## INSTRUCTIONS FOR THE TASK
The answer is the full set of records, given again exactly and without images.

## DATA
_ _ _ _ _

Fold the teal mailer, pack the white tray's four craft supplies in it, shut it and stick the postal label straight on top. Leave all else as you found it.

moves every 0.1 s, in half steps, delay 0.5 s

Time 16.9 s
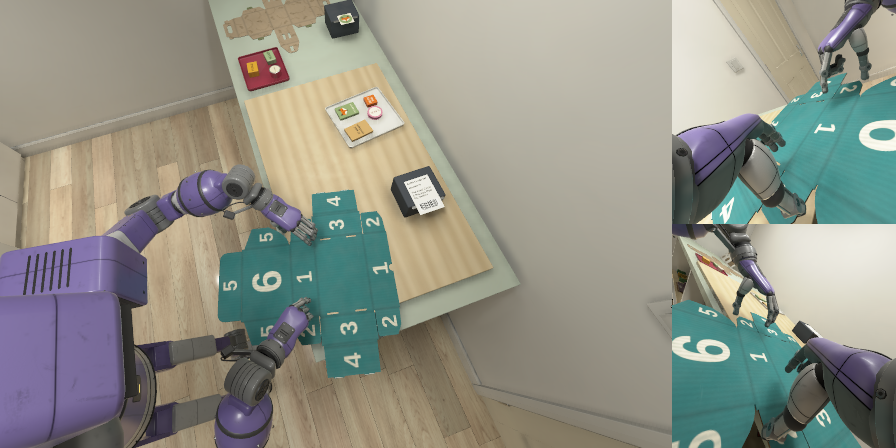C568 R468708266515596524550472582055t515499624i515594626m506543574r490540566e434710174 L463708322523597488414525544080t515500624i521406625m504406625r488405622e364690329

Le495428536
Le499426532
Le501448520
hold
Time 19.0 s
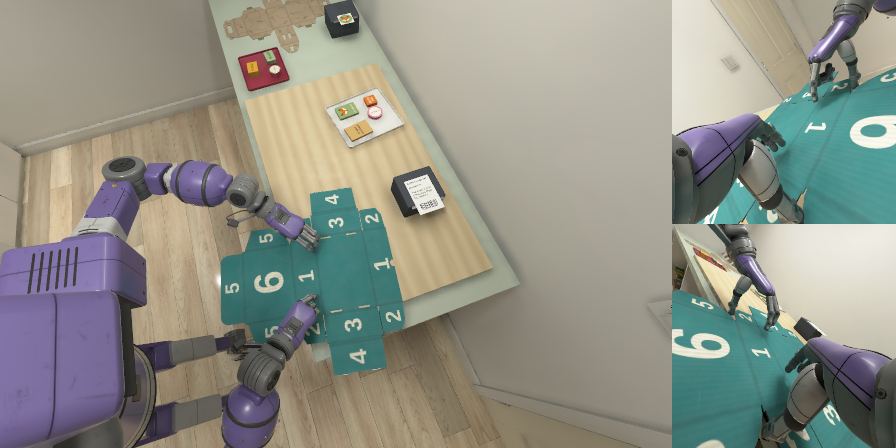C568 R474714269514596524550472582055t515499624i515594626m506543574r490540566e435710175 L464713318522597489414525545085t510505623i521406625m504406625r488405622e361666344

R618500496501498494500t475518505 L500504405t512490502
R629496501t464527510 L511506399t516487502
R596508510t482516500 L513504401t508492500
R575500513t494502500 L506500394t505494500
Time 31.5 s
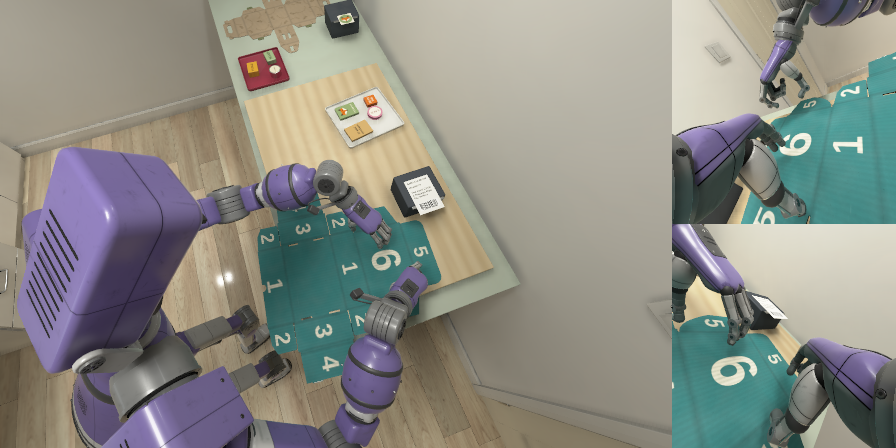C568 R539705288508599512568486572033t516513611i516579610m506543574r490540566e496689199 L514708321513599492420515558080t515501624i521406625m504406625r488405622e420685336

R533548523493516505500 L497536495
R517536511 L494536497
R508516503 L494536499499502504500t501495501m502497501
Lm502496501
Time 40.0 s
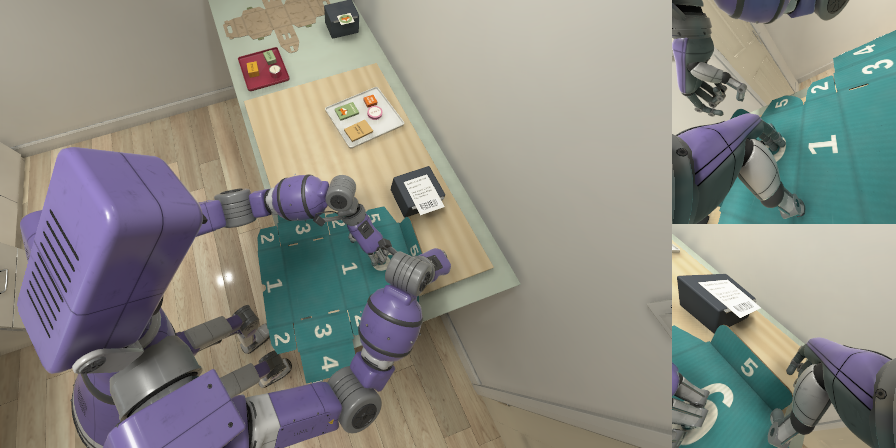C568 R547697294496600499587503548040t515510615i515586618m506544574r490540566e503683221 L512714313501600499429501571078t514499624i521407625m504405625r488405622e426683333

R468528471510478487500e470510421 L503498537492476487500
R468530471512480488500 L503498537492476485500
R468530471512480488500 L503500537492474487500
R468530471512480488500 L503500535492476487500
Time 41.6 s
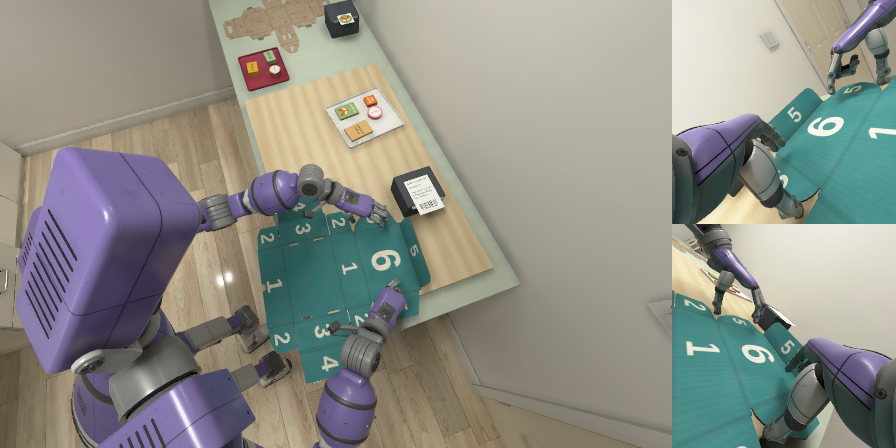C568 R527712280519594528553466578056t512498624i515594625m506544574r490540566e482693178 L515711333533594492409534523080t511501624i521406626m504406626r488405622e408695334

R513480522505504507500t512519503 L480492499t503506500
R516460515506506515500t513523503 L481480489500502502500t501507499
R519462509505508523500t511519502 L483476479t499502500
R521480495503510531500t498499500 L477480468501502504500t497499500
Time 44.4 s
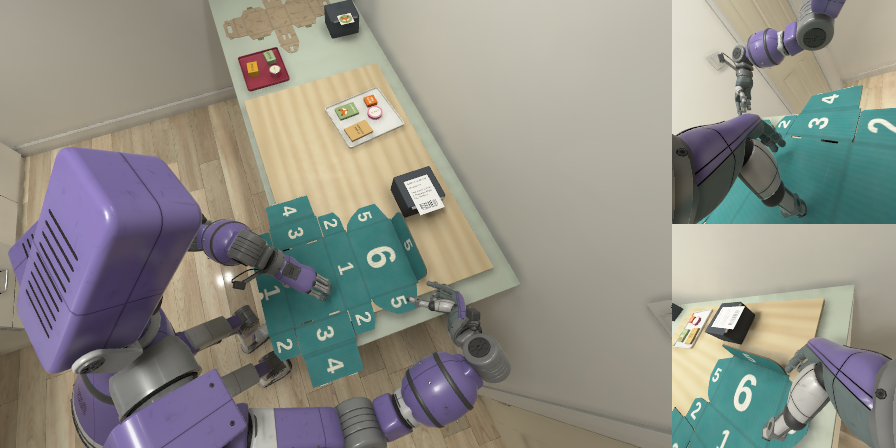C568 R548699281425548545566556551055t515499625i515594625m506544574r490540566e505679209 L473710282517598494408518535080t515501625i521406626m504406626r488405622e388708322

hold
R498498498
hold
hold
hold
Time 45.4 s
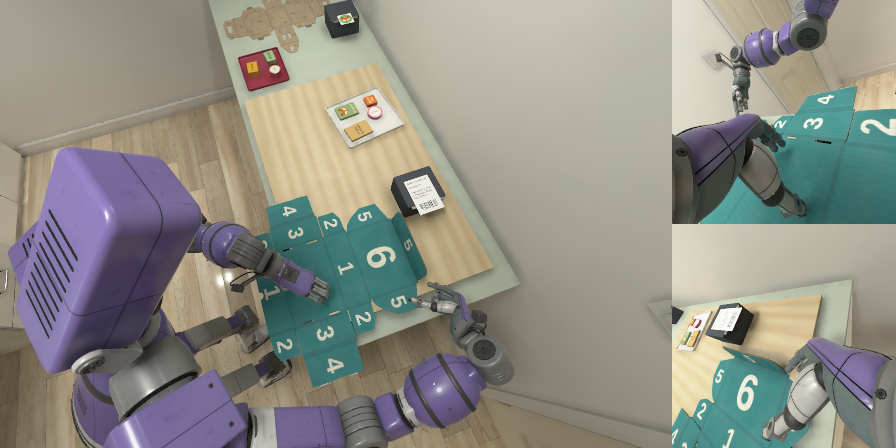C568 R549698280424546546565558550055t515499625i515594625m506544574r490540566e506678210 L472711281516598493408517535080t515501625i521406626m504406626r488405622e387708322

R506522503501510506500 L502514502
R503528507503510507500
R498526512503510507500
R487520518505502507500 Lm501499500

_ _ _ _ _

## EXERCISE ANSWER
Fold the teal mailer, pack the white tray's four craft supplies in it, shut it and stick the postal label straight on top. Leave all else as you found it.

moves every 0.1 s, in half steps, delay 0.5 s

Time 16.9 s
C568 R468708266515596524550472582055t515499624i515594626m506543574r490540566e434710174 L463708322523597488414525544080t515500624i521406625m504406625r488405622e364690329

Le495428536
Le499426532
Le501448520
hold
Time 19.0 s
C568 R474714269514596524550472582055t515499624i515594626m506543574r490540566e435710175 L464713318522597489414525545085t510505623i521406625m504406625r488405622e361666344

R618500496501498494500t475518505 L500504405t512490502
R629496501t464527510 L511506399t516487502
R596508510t482516500 L513504401t508492500
R575500513t494502500 L506500394t505494500
Time 31.5 s
C568 R539705288508599512568486572033t516513611i516579610m506543574r490540566e496689199 L514708321513599492420515558080t515501624i521406625m504406625r488405622e420685336

R533548523493516505500 L497536495
R517536511 L494536497
R508516503 L494536499499502504500t501495501m502497501
Lm502496501
Time 40.0 s
C568 R547697294496600499587503548040t515510615i515586618m506544574r490540566e503683221 L512714313501600499429501571078t514499624i521407625m504405625r488405622e426683333

R468528471510478487500e470510421 L503498537492476487500
R468530471512480488500 L503498537492476485500
R468530471512480488500 L503500537492474487500
R468530471512480488500 L503500535492476487500
Time 41.6 s
C568 R527712280519594528553466578056t512498624i515594625m506544574r490540566e482693178 L515711333533594492409534523080t511501624i521406626m504406626r488405622e408695334

R513480522505504507500t512519503 L480492499t503506500
R516460515506506515500t513523503 L481480489500502502500t501507499
R519462509505508523500t511519502 L483476479t499502500
R521480495503510531500t498499500 L477480468501502504500t497499500
Time 44.4 s
C568 R548699281425548545566556551055t515499625i515594625m506544574r490540566e505679209 L473710282517598494408518535080t515501625i521406626m504406626r488405622e388708322

hold
R498498498
hold
hold
hold
Time 45.4 s
C568 R549698280424546546565558550055t515499625i515594625m506544574r490540566e506678210 L472711281516598493408517535080t515501625i521406626m504406626r488405622e387708322

R506522503501510506500 L502514502
R503528507503510507500
R498526512503510507500
R487520518505502507500 Lm501499500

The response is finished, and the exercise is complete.